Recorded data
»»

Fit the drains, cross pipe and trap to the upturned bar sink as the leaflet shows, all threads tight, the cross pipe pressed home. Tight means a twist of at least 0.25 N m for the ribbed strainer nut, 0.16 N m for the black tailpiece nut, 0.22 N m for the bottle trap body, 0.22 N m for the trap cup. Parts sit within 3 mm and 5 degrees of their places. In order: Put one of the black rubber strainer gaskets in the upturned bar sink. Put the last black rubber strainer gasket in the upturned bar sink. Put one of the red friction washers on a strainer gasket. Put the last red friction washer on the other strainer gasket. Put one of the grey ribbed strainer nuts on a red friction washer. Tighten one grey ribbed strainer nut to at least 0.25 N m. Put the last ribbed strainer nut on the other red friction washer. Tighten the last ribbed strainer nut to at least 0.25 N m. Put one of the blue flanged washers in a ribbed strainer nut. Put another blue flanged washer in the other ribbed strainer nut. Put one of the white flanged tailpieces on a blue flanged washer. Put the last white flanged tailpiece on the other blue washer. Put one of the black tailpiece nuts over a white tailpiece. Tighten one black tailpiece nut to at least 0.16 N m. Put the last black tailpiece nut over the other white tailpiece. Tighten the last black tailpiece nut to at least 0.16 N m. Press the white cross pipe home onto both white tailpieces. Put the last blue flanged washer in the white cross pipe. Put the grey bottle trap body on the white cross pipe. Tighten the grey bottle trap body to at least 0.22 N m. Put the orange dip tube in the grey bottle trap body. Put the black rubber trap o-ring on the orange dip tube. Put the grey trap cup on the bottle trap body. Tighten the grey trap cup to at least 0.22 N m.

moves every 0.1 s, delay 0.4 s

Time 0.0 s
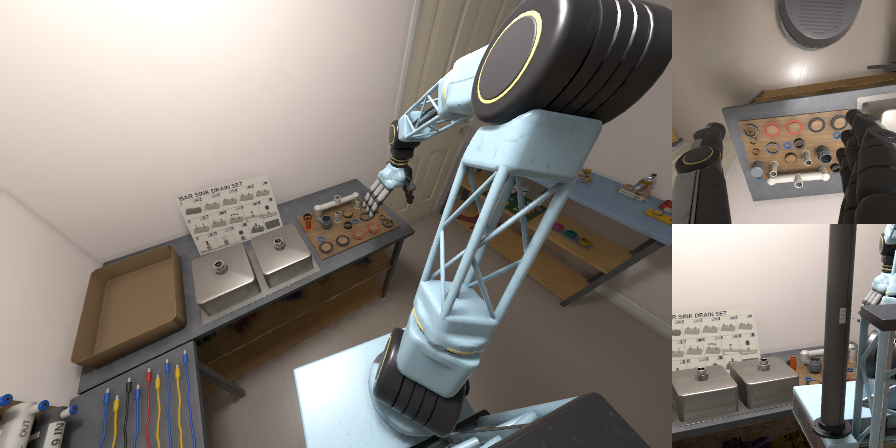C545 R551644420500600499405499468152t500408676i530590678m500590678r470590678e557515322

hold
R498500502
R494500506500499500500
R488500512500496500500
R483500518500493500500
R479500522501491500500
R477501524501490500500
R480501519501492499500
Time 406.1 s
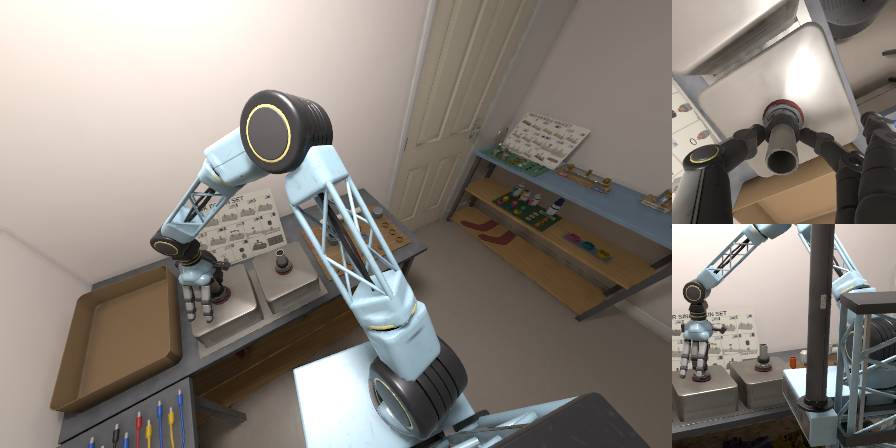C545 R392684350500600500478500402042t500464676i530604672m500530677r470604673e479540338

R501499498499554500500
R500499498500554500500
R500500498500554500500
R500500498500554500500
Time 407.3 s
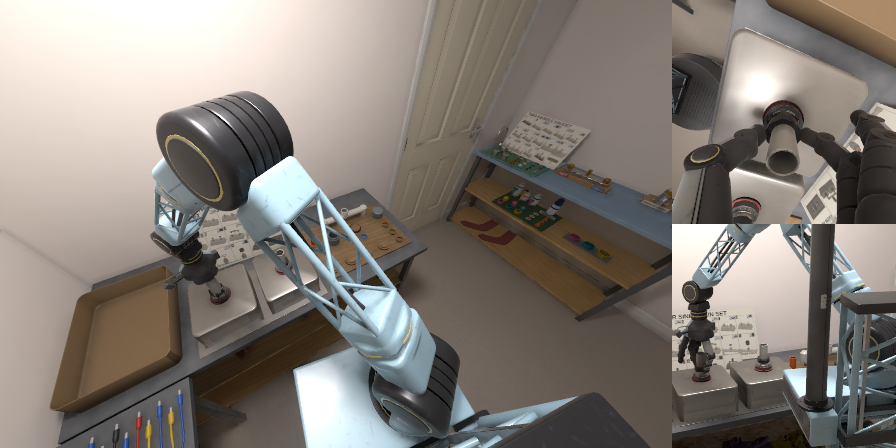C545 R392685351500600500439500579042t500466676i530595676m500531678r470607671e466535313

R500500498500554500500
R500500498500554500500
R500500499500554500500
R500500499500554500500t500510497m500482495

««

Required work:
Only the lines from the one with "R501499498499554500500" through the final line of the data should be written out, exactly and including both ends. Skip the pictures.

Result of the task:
R501499498499554500500
R500499498500554500500
R500500498500554500500
R500500498500554500500
Time 407.3 s
C545 R392685351500600500439500579042t500466676i530595676m500531678r470607671e466535313

R500500498500554500500
R500500498500554500500
R500500499500554500500
R500500499500554500500t500510497m500482495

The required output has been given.